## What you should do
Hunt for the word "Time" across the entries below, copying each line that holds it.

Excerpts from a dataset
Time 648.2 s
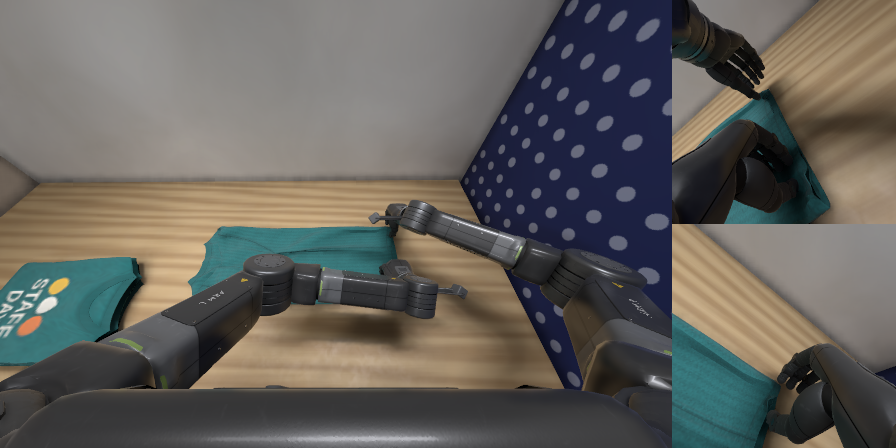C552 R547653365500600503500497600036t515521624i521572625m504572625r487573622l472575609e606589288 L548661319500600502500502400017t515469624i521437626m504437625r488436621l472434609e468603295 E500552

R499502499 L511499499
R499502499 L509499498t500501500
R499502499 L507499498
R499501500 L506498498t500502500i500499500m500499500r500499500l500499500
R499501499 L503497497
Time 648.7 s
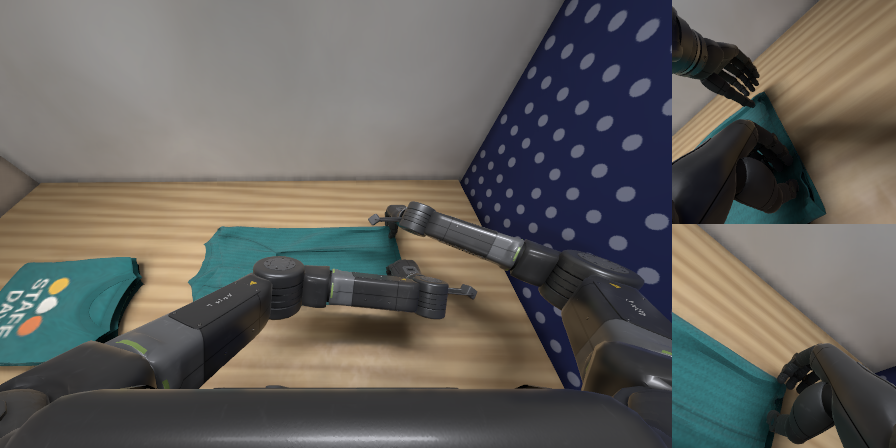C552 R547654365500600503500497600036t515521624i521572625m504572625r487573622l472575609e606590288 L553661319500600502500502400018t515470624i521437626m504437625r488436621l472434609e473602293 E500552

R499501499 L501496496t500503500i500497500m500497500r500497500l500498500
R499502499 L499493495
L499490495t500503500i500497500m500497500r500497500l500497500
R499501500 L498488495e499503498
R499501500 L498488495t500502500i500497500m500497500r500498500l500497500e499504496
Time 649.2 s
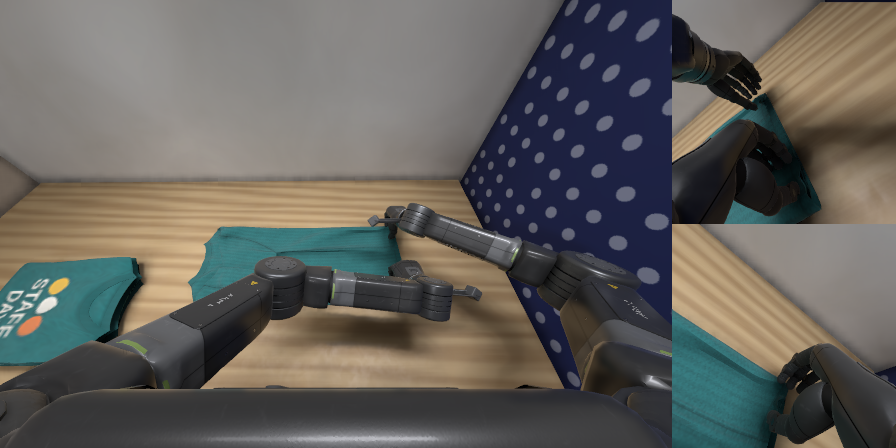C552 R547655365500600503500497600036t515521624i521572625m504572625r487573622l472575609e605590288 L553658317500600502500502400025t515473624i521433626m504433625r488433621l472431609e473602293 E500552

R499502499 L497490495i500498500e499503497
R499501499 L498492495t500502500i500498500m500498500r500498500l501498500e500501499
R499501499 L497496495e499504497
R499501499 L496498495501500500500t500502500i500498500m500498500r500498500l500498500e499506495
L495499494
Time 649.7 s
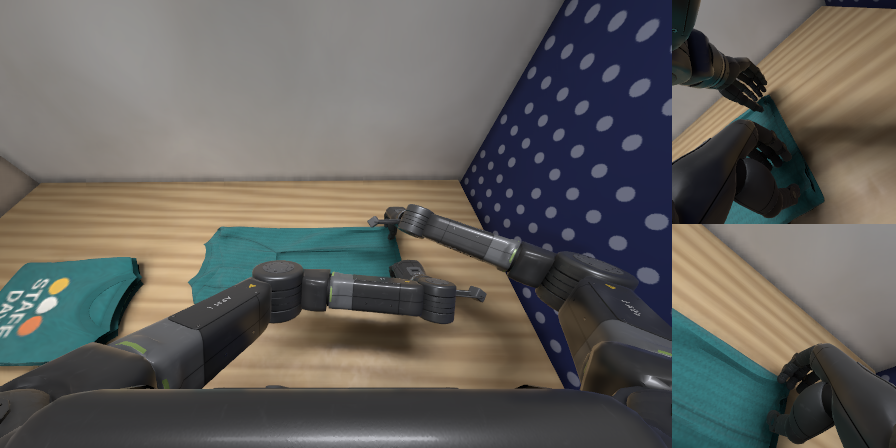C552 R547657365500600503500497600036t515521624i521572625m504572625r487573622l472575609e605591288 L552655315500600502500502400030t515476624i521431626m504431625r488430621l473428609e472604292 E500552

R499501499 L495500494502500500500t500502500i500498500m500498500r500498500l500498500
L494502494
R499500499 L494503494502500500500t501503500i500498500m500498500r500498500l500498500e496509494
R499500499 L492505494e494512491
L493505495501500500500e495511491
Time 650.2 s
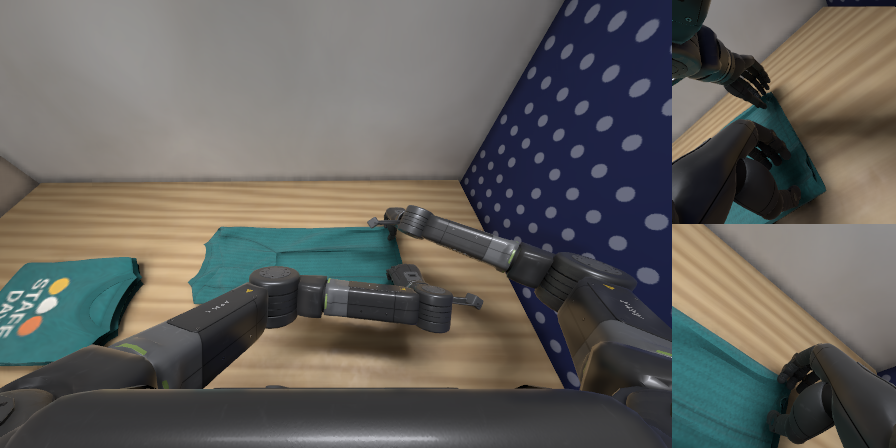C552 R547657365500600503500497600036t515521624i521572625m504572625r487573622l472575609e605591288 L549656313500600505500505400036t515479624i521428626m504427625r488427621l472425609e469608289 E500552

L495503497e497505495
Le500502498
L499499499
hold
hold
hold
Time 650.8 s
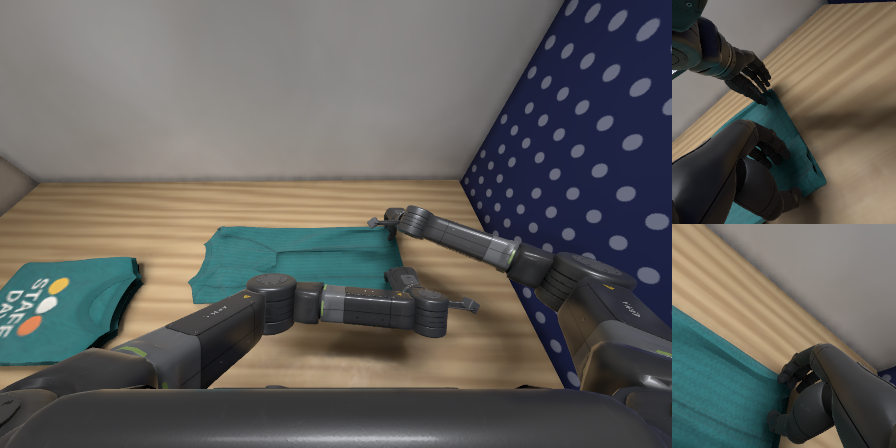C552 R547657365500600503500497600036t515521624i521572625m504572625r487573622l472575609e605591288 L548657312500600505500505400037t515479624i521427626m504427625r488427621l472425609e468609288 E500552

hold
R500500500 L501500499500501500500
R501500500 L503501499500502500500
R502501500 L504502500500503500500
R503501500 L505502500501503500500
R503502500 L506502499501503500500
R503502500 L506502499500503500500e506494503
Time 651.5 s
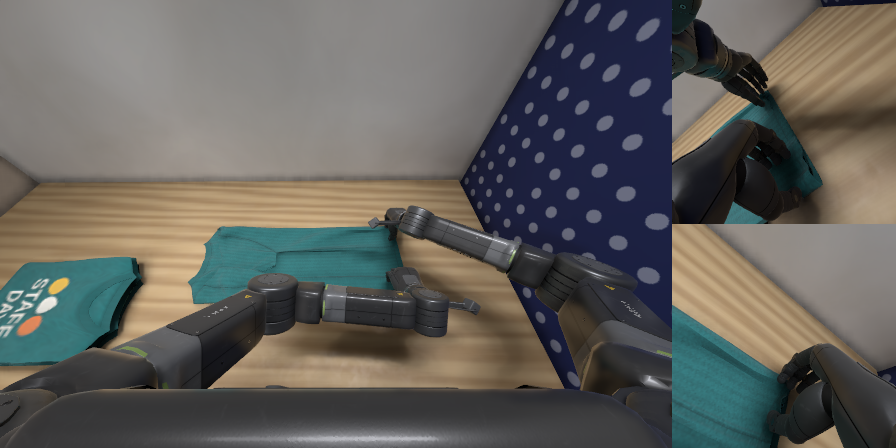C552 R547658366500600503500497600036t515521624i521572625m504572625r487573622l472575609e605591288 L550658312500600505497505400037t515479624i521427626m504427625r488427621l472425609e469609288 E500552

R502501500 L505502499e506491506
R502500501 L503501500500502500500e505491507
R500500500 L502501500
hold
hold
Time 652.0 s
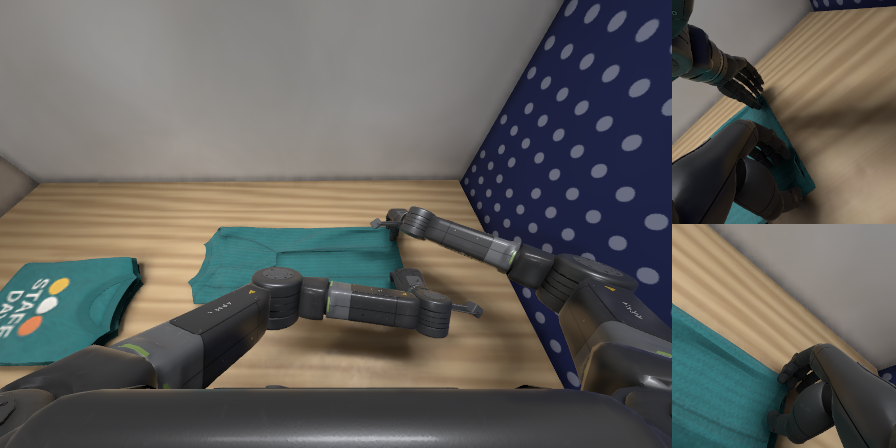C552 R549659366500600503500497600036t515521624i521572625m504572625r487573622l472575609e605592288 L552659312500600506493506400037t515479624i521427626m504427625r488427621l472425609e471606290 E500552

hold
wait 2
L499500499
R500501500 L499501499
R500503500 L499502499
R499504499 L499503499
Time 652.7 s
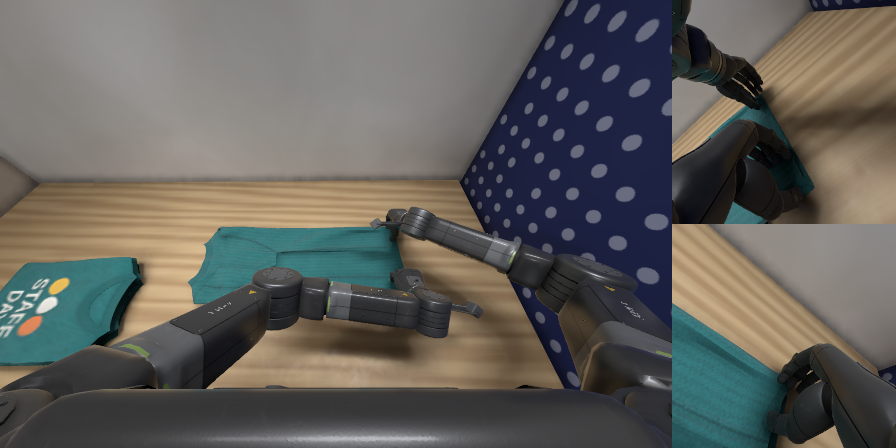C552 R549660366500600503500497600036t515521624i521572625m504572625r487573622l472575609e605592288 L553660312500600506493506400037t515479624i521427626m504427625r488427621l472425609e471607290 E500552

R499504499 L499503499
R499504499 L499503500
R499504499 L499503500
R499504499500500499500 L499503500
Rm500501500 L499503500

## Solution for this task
Time 648.2 s
Time 648.7 s
Time 649.2 s
Time 649.7 s
Time 650.2 s
Time 650.8 s
Time 651.5 s
Time 652.0 s
Time 652.7 s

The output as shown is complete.